Abstract 4928: Coronary Flow Reserve is Reduced in Pulmonary Arterial Hypertension Patients
Background: Pump function of the right ventricle, which is a major determinant of prognosis in pulmonary arterial hypertension (PAH), is much influenced by coronary perfusion. Acute studies in animals exhibited paradoxical coronary flow decrease under excessive pressure overload. However, little is known about human or chronic coronary flow reserve (CFR) in PAH.
Methods: Coronary flow measurement with pulse Doppler was performed for 19 PAH consecutive patients (right ventricular systolic pressure RVSP 89.7±22.7 mmHg; age 22.0±5.5 year; 10 females, data are mean±SD). The control state blood velocity was recorded in distal right coronary artery (RCA). The maximal blood velocity was recorded at the same site, on continuous infusion of adenosine triphosphate (150ng/kg/min). CFR was defined as the ratio of peak adenosine/baseline flow velocity. RVSP was adopted from the most adjacent catheterization. Coronary arterial lesions were excluded with coronary angiogram.

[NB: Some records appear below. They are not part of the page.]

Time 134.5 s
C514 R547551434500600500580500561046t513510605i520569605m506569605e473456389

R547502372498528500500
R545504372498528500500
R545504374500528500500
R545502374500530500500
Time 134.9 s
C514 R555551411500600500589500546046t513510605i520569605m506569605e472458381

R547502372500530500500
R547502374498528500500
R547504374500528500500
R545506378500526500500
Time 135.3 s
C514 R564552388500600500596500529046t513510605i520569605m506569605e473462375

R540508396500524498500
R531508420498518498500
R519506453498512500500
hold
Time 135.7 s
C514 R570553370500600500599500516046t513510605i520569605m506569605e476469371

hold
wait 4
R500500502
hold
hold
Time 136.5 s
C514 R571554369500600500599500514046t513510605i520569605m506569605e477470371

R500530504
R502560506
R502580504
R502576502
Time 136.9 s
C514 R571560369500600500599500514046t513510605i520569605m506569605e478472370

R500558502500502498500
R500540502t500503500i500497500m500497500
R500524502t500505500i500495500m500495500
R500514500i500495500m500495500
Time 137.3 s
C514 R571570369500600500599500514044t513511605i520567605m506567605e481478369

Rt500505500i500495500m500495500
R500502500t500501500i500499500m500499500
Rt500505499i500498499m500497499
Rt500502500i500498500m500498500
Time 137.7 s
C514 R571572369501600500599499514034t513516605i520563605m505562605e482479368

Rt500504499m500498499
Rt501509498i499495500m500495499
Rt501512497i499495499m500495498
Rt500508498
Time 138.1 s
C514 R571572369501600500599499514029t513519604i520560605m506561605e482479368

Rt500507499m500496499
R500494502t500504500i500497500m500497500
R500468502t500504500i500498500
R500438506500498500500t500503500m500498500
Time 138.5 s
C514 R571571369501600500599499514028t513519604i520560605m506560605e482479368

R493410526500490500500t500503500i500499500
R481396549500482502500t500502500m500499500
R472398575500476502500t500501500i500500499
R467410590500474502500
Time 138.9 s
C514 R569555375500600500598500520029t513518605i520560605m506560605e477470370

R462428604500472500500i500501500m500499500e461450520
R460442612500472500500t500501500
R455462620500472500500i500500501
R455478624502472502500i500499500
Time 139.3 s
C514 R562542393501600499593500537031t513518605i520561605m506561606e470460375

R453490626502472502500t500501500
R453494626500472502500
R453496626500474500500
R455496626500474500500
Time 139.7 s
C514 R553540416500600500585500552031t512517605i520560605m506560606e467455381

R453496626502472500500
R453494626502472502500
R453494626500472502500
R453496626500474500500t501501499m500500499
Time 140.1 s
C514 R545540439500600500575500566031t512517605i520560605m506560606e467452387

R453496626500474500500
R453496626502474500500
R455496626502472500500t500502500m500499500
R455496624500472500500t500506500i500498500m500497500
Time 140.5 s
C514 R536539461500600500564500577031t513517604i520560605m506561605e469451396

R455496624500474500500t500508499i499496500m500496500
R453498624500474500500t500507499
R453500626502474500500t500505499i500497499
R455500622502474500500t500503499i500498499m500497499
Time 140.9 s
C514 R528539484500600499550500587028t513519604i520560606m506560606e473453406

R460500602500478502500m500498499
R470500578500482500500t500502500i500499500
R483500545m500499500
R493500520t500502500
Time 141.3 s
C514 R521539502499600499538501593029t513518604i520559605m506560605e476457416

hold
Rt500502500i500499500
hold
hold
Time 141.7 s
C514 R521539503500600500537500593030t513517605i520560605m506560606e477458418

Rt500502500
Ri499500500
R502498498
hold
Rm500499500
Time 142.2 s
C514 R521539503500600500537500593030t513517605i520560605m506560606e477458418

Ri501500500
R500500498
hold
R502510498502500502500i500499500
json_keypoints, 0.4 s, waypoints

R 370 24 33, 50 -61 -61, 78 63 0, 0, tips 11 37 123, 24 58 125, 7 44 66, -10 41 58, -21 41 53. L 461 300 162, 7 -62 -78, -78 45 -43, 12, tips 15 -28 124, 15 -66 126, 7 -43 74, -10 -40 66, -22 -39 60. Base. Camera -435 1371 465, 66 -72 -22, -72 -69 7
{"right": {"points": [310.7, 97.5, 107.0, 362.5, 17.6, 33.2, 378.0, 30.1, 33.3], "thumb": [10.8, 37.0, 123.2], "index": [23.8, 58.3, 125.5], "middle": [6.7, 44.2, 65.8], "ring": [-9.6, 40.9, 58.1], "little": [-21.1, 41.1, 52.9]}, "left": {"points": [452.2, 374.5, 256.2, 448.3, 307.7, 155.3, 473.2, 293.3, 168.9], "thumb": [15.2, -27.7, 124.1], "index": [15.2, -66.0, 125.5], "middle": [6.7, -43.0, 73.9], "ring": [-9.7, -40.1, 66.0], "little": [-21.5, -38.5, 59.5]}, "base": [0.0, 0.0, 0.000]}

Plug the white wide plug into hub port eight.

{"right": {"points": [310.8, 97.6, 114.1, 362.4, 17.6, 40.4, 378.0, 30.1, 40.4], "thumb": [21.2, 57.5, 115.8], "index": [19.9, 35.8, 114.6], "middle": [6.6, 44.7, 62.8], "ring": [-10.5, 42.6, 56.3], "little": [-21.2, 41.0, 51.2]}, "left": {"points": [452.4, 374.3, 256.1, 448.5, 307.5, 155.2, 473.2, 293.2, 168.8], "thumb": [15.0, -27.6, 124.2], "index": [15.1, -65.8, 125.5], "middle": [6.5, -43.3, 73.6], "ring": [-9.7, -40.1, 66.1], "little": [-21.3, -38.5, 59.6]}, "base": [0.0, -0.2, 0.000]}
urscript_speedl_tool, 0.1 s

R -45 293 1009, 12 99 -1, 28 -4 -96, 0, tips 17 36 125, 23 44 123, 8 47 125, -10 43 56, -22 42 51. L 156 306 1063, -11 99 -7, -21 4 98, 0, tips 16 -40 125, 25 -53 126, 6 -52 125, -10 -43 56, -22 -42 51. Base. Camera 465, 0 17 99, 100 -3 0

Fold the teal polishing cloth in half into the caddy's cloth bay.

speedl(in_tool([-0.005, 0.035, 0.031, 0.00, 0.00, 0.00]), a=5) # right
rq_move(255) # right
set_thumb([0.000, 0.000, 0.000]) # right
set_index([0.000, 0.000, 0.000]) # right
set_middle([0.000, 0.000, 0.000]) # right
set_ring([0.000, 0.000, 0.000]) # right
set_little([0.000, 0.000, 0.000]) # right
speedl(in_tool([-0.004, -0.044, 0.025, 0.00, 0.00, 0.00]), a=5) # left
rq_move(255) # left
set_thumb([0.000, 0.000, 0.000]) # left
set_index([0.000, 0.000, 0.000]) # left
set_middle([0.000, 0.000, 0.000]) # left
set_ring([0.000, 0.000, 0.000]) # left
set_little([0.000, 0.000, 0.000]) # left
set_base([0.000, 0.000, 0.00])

Results: RCA flow signals were achieved in 17/19. Systolic flow signals were observed in 2/17. RCA diastolic peak velocity in basal condition was somewhat higher than reported in normal subjects (29.9±11.4 cm/sec) and positively correlated with right ventricular systolic pressure (RVSP) with significance (R^2 = .236; p<0.05). CFR of RCA ranged 1.55– 4.16 (2.46±0.82) and was below 2.0 in 7/17. It negatively correlated with RVSP (R^2 = .383; P < 0.01).
Conclusion: Peak flow velocity of RCA in PAH correlated with RVSP, in reply to greater energy demand of RV. CFR of RCA was low and negatively correlated with RVSP, which may suggest poor energy supply reserve in PAH patients.